Niki Kitsantonis / The New York Times – 2017-02-14 01:10:44
WWII bomb removed from underneath Greek service station. (ABC News)
World War II Bomb Removal in Greece Forces 72,000 From Homes
Niki Kitsantonis / The New York Times
ATHENS (February 12, 2017) — In Greece’s biggest peacetime evacuation ever, about 72,000 people left their homes in the city of Thessaloniki on Sunday as experts defused and removed a World War II bomb from below a gas station.
Hundreds of police officers in Thessaloniki, the country’s second-largest city, began knocking on doors early in the morning to remind residents within a radius of two kilometers, about 1.2 miles, to leave their homes.

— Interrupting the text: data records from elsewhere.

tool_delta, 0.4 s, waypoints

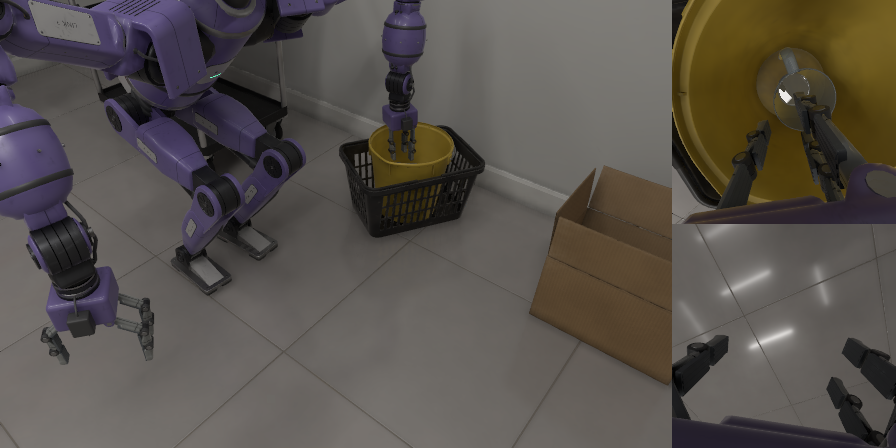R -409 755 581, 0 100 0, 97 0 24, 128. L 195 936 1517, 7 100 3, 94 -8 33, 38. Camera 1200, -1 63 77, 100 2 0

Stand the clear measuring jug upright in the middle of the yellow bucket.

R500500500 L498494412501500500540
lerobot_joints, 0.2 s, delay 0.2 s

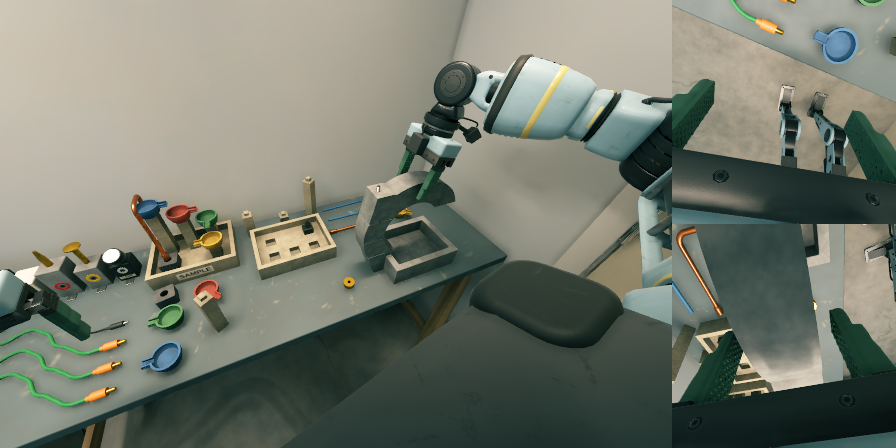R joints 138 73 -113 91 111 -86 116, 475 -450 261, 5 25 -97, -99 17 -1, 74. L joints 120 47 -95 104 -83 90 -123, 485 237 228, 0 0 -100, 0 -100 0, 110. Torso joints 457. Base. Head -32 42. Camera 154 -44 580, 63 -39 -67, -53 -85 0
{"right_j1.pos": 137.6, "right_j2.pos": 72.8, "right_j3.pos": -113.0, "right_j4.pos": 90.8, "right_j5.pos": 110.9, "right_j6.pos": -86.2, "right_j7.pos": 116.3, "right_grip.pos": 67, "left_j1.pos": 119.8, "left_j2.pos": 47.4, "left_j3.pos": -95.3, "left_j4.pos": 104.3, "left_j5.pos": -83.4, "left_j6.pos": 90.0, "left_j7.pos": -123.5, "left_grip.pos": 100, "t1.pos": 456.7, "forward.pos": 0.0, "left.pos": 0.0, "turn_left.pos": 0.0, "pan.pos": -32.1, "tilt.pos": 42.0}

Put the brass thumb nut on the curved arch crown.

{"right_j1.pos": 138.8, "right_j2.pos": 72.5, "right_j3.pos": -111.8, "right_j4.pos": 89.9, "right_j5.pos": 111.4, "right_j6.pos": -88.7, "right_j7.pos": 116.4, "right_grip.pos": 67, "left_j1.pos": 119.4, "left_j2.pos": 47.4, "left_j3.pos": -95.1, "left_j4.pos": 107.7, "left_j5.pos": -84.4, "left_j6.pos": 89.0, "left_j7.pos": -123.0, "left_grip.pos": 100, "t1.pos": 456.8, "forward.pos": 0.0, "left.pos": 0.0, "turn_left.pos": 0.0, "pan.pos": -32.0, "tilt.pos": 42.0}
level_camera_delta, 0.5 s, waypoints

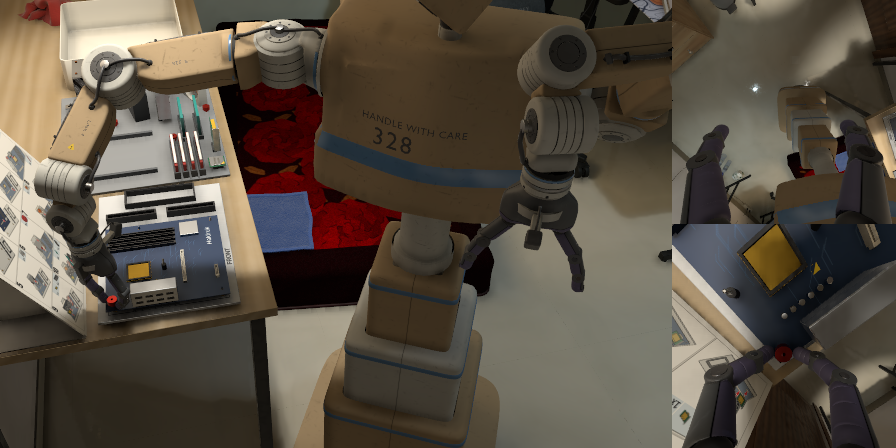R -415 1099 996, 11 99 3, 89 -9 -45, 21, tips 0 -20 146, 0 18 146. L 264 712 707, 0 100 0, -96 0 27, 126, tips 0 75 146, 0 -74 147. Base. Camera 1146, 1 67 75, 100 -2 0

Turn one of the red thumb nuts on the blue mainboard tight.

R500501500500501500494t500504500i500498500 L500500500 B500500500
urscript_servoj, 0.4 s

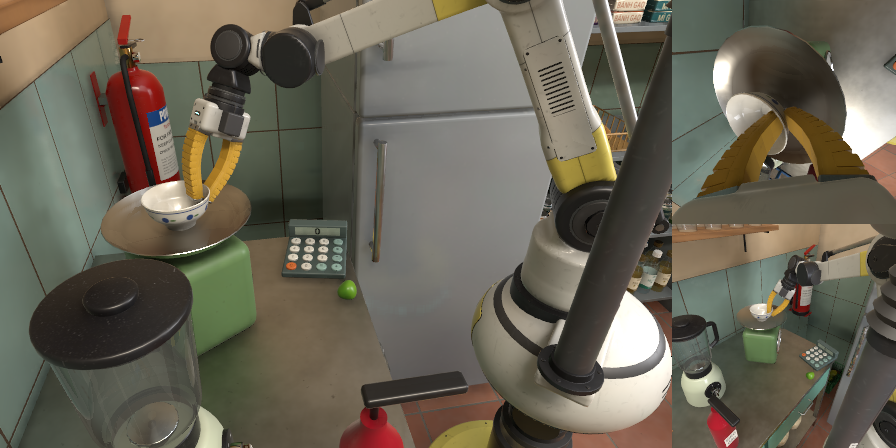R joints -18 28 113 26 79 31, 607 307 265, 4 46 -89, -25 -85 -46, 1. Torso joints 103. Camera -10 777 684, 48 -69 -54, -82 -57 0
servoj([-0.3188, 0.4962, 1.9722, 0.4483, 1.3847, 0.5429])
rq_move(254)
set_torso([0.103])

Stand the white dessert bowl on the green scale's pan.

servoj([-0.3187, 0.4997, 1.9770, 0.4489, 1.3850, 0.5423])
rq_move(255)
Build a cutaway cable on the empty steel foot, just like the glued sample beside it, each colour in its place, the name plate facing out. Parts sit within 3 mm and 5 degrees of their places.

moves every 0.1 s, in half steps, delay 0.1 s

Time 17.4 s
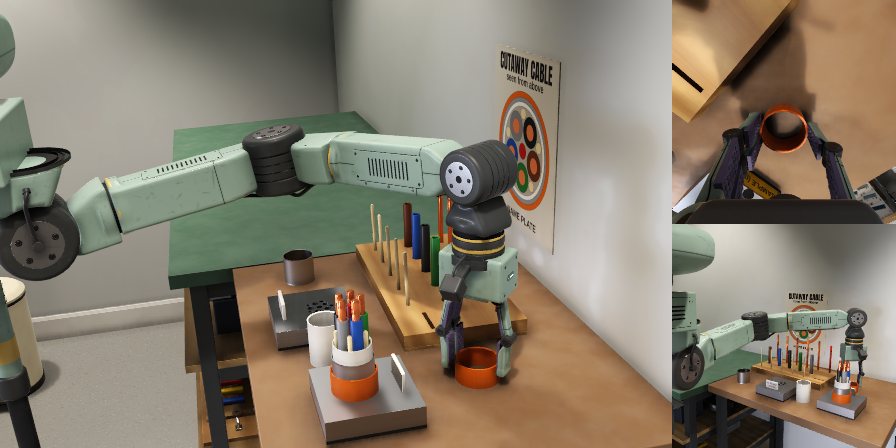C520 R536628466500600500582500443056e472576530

Though residents had been given several days’ warning, with leaflets posted around the city and an online campaign by the local authorities, some were reluctant to leave and had to be convinced by the police that their properties would remain intact. “The security measures might be excessive, but it’s better to be excessive and be safe,” Greece’s public order minister, Nikos Toskas, warned in a televised message.
The bomb was found last week under the gas station during excavation work aimed at expanding storage tanks. It was about five feet long and weighed about 550 pounds — three-fifths of which was explosive, and the rest casing. The bomb had been dropped onto Thessaloniki by Allied forces in 1943 or 1944, toward the end of Greece’s occupation by Nazi Germany, according to the Greek news media.
On Sunday, residents were transported by bus to schools and sports venues. Greek television broadcast images of bemused pensioners, many of whom lived through the Nazi occupation of Greece, sitting on plastic chairs and drinking bottled water provided by the local government. Others carried pet cats in boxes through empty streets or led wide-eyed children by the hand as army officers stood guard near the cordoned-off gas station.
Hundreds of refugees who have been living at a former toilet paper factory, including many Syrians who fled strife in their country, were taken by aid workers to the city’s archaeological museum for the day. They were given snacks and taken to see the artifacts, aid workers said.
“The refugees accepted the situation with stoicism and understanding,” Vassilis Karambidis, who runs the center, told Greece’s state-run news agency. “There were no protests, and those who were reluctant initially ultimately came round to the need to vacate the center.”
Over the course of an hour and a half, three Greek military pyrotechnic experts defused the bomb in an operation that “went very smoothly,” Apostolos Tzitzikostas, the regional governor, told reporters. He had declared a state of emergency in the city for the operation, suspending train routes and church services.
The bomb was loaded onto an army vehicle and taken to a military shooting range near the city to be destroyed, Mr. Tzitzikostas said. About five hours after the defusion, residents started returning home.
A local military spokesman, Colonel Nikolaos Fanios, played down the operation, noting that army experts had defused similar bombs found near the city’s international airport in the past. “This is a routine event for the army,” he told the Greek news media.
The discovery of the bomb in a densely populated area, however, made Sunday’s evacuation necessary, he said, noting that an accidental explosion would have resulted in deaths within the two-kilometer radius.